But back to the subject at hand: the idea that Bruce Wayne is an Eli is backed up by two pieces of intriguing “evidence.” The first chronologically is a short 1966 video clip from the 33rd episode of the Batman TV show that starred Adam West. (It is readily accessible on YouTube; run a search on “Batman Skull and Bones.”)

We see a party going on in the living room at Wayne Manor. A distinguished-looking gentleman of a certain age gestures to a portrait on the wall above the couch and asks Aunt Harriet:

“And that is Bruce Wayne’s grandfather, Mrs. Cooper?”

“His great-grandfather,” she replies.

The picture is a painting of a handsome young man wearing a white football jersey with a large navy blue “Y” on the front. The gentleman continues:

“I understand he was tapped for Skull and Bones.”

Aunt Harriet snaps right back: “Tapped for it? Sir, he founded Skull and Bones.”

So there you have it: the Wayne/Yale legacy not only reaches back three generations, it also spawned the university’s most prestigious and notorious secret society. (For the record, Skull and Bones was actually founded in 1832 by William H. Russell ’33 and Alphonso Taft ’33.) This is a rather neat conceit when you think about it. The implication is that it’s in the nature of the Wayne men to create a unique identity for themselves that is both public and yet fiercely private. For what is “Batman and Robin” but the ultimate secret society, with only two members?

Nevertheless, for true Bat-geeks, this evidence of Batman’s connection with Yale is largely meaningless.

Why? Because it’s the Batman TV show from 1966.

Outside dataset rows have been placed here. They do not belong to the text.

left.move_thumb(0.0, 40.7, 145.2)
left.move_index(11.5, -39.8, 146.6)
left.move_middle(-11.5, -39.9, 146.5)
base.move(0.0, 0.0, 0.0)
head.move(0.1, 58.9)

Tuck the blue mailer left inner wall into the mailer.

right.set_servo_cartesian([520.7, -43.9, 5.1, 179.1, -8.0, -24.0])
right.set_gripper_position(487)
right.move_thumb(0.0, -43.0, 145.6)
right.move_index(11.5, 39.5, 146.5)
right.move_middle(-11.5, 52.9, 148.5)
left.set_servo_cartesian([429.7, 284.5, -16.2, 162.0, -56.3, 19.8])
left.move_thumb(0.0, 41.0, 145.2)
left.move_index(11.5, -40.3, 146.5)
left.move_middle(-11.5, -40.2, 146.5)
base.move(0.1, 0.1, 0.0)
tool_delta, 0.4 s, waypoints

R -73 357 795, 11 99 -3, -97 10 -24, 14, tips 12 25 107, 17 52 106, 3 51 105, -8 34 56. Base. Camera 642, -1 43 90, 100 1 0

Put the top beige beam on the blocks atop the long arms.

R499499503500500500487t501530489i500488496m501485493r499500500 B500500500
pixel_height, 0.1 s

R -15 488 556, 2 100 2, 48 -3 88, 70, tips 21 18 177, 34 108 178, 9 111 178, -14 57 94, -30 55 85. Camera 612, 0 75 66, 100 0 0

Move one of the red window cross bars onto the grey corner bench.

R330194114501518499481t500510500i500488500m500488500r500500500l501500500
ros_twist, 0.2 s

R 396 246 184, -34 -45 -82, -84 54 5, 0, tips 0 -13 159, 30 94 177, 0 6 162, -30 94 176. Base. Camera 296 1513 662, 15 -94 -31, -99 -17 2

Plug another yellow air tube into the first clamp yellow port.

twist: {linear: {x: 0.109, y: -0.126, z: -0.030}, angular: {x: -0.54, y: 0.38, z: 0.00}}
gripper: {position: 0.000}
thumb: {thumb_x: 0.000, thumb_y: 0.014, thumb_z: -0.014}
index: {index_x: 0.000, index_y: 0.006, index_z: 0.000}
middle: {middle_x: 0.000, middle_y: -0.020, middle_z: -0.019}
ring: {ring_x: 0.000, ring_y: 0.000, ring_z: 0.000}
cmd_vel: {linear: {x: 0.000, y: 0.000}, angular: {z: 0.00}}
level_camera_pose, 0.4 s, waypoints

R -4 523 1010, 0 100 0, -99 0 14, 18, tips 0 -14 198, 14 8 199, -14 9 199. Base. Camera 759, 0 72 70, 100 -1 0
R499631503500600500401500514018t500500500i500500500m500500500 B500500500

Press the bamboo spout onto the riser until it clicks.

Allow me to explain. The conventional wisdom among fans is that this program saved Batman as a commercial property but also doomed him, as a character, to decades of mainstream ridicule. The show was a last-ditch effort to jumpstart Batman’s popularity in the comics, which had become negligible, and it accomplished that beyond anyone’s expectations. But it did so by turning him into the ultimate costumed laughingstock—this for a character who, in the first year’s worth of stories, had been depicted as grim, demon-like, ruthless, and very much nocturnal. And a loner. (That was during 1939–40, inDetective Comics. Then the writers created Robin, and that changed everything. But I digress.) It would not be until 20-plus years after the TV show—with the one-two punch of Frank Miller’s Dark Knight comics series and Tim Burton’s first Batman film—that the character would be returned to his dark roots in the general public’s imagination.

In short, it would be one thing if the comics had established Wayne as a Yale grad very early on and made it part of the mythology, and the TV series was just echoing that. But that’s not the case. As with so many of the program’s elements (the design of the Batmobile, many of the villains, the bust of Shakespeare that controls the entrance to the Batcave) the Skull and Bones connection was an invention of the show, specifically for that scene, and never referred to again.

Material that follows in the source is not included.